Electronic-warfare vendors jam communications links and network connections, following the PLA’s soft-kill computing resources concept. Saturating the spectrum with clutter and false signals forces the enemy’s AI and limited computing power to waste time and resources, while friendly forces maintain a clear picture. Chengdu M&S Electronics lists gear that generates false target signals, fields radar decoy rounds, and provides simulators that play back hostile radar and communications signals to confuse receivers. Balu Electronics sells communications-jamming simulators that build complex electromagnetic environments and drive multi-target interference.
Meanwhile, Chinese tech firms are developing counter-AI software. Tencent Cloud runs a large-model red-team program and offers tools that monitor and lock down model inputs and outputs to block prompt injection, tainted data, and leaks. Qi’anxin’s model protection fence and GPT-Guard add tools that simulate attacks and watch inputs and outputs for tampering, and RealAI’s RealSafe automatically builds test cases that try to fool models and checks how well they hold up. Marketed as defense, these tools also sharpen tradecraft for pressuring an opponent’s algorithms.
U.S. response
U.S. planners need not look to China to understand that they must assume their AI will be contested in future battles. The PLA’s work in this space reflects the lessons from Ukraine, where deception operations have taken on a new level of importance in a battlefield saturated with sensors. It also heightens the concern of a growing “deception gap,” where if the U.S. military and its partners cannot master today’s emerging tools, they may fall behind in a critical field.
Answering that playbook begins with structured red-teaming and rigorous test and evaluation, not just one-off demos. The U.S. already has building blocks, including DARPA’s GARD on adversarial robustness, IARPA’s TrojAI on backdoor detection, NIST’s AI Risk Management Framework for evaluation and risk controls, and DOT&E guidance for continuous test and evaluation across the enterprise. Planners must harden pipelines and models by protecting data provenance, detecting anomalies, preserving safe fallbacks, and monitoring model health in the field.

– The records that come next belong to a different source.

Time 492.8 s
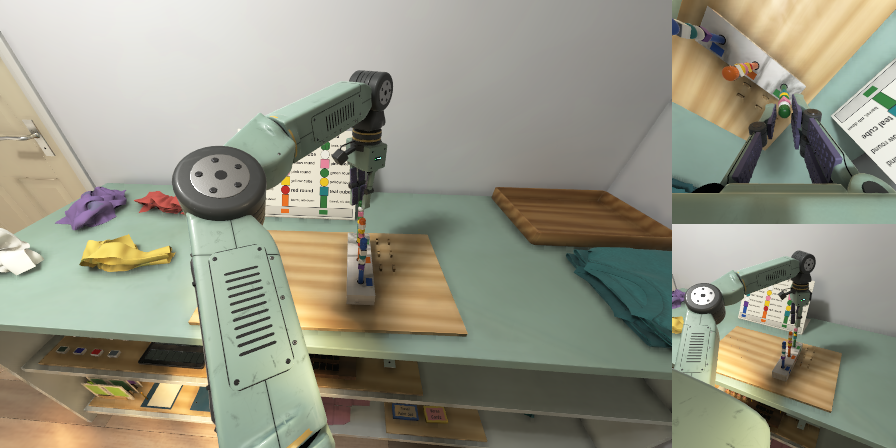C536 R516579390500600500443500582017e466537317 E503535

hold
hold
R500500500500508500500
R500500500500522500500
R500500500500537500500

Keeping humans decisively on top of the loop remains essential and is codified in DoD Directive 3000.09 on autonomy in weapons. Units should also upgrade the opposing forces they train against, giving them AI-enabled reconnaissance and deception kits and ensuring that “real and fake” targets are part of every major exercise.
Failure to do so will mean that the American military’s enthusiastic embrace of AI leads not to new advantages, but new vulnerabilities and even loss in this crucial new aspect of warfare.